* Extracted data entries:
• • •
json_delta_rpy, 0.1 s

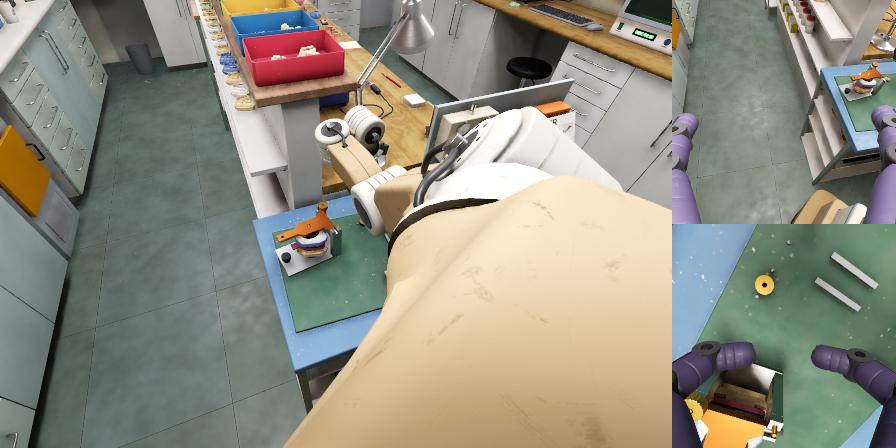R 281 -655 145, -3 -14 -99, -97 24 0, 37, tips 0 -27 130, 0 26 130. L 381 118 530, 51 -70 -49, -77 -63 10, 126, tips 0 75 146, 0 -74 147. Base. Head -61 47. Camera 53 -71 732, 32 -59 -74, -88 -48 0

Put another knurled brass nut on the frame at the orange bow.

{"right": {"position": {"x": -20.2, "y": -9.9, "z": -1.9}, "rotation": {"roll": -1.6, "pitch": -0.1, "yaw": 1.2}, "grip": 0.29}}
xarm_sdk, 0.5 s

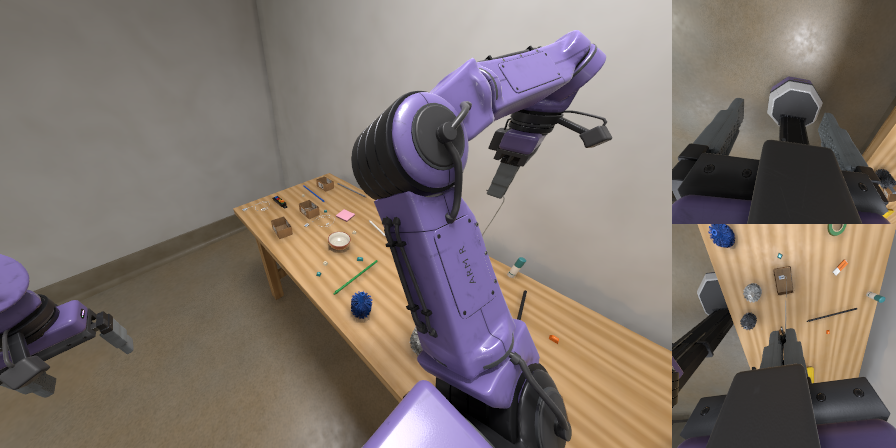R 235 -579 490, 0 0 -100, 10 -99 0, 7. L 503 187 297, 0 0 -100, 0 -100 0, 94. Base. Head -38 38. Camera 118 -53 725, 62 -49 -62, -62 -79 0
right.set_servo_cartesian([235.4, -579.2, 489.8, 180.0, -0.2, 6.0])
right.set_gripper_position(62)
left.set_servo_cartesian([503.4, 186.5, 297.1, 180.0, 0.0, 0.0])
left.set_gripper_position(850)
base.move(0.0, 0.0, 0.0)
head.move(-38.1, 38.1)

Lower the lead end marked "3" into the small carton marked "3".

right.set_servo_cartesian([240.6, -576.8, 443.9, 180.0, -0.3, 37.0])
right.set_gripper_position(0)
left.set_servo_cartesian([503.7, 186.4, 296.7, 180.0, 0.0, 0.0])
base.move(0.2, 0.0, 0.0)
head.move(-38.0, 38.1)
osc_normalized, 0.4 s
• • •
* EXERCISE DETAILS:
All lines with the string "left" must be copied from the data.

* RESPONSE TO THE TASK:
left.set_servo_cartesian([503.4, 186.5, 297.1, 180.0, 0.0, 0.0])
left.set_gripper_position(850)
left.set_servo_cartesian([503.7, 186.4, 296.7, 180.0, 0.0, 0.0])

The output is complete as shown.